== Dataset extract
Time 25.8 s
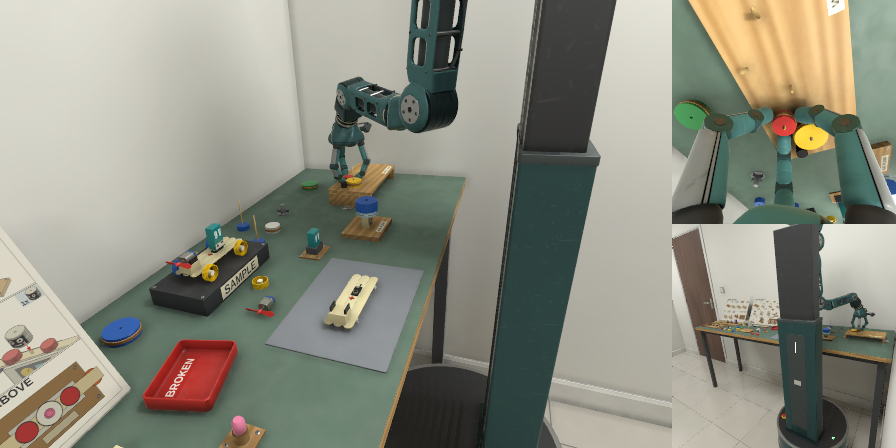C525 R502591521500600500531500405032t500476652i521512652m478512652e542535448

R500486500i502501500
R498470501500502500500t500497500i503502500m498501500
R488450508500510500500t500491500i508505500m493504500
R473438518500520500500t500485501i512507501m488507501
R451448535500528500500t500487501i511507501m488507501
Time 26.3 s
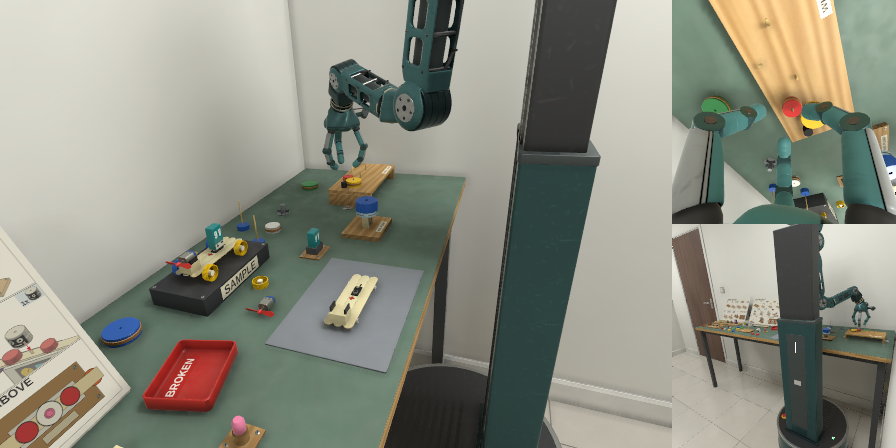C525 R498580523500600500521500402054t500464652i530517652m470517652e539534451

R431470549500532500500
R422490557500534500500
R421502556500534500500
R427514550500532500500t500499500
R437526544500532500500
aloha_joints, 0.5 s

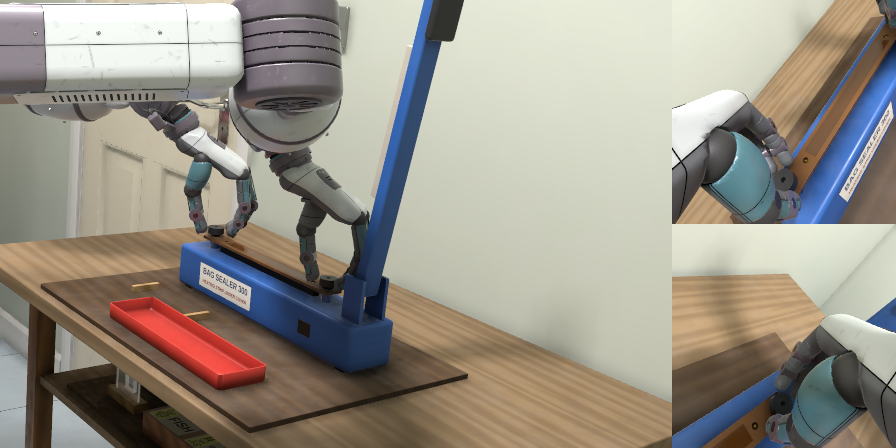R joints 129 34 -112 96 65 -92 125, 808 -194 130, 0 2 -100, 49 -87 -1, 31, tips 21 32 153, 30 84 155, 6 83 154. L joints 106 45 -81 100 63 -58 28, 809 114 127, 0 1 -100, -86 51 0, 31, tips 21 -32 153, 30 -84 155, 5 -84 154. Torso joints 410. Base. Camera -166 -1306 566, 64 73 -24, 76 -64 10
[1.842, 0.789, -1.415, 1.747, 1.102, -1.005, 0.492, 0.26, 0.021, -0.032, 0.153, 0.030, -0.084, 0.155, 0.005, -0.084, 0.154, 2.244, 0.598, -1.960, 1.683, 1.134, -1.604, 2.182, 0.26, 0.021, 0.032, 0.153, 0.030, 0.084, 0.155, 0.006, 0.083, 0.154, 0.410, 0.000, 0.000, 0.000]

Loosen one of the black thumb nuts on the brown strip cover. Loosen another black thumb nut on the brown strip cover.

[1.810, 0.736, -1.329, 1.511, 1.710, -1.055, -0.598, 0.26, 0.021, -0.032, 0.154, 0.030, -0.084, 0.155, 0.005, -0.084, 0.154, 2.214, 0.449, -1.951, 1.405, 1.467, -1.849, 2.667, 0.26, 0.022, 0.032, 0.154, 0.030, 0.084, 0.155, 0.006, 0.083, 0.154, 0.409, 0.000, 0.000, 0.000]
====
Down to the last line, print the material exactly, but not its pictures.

Time 25.8 s
C525 R502591521500600500531500405032t500476652i521512652m478512652e542535448

R500486500i502501500
R498470501500502500500t500497500i503502500m498501500
R488450508500510500500t500491500i508505500m493504500
R473438518500520500500t500485501i512507501m488507501
R451448535500528500500t500487501i511507501m488507501
Time 26.3 s
C525 R498580523500600500521500402054t500464652i530517652m470517652e539534451

R431470549500532500500
R422490557500534500500
R421502556500534500500
R427514550500532500500t500499500
R437526544500532500500
aloha_joints, 0.5 s

R joints 129 34 -112 96 65 -92 125, 808 -194 130, 0 2 -100, 49 -87 -1, 31, tips 21 32 153, 30 84 155, 6 83 154. L joints 106 45 -81 100 63 -58 28, 809 114 127, 0 1 -100, -86 51 0, 31, tips 21 -32 153, 30 -84 155, 5 -84 154. Torso joints 410. Base. Camera -166 -1306 566, 64 73 -24, 76 -64 10
[1.842, 0.789, -1.415, 1.747, 1.102, -1.005, 0.492, 0.26, 0.021, -0.032, 0.153, 0.030, -0.084, 0.155, 0.005, -0.084, 0.154, 2.244, 0.598, -1.960, 1.683, 1.134, -1.604, 2.182, 0.26, 0.021, 0.032, 0.153, 0.030, 0.084, 0.155, 0.006, 0.083, 0.154, 0.410, 0.000, 0.000, 0.000]

Loosen one of the black thumb nuts on the brown strip cover. Loosen another black thumb nut on the brown strip cover.

[1.810, 0.736, -1.329, 1.511, 1.710, -1.055, -0.598, 0.26, 0.021, -0.032, 0.154, 0.030, -0.084, 0.155, 0.005, -0.084, 0.154, 2.214, 0.449, -1.951, 1.405, 1.467, -1.849, 2.667, 0.26, 0.022, 0.032, 0.154, 0.030, 0.084, 0.155, 0.006, 0.083, 0.154, 0.409, 0.000, 0.000, 0.000]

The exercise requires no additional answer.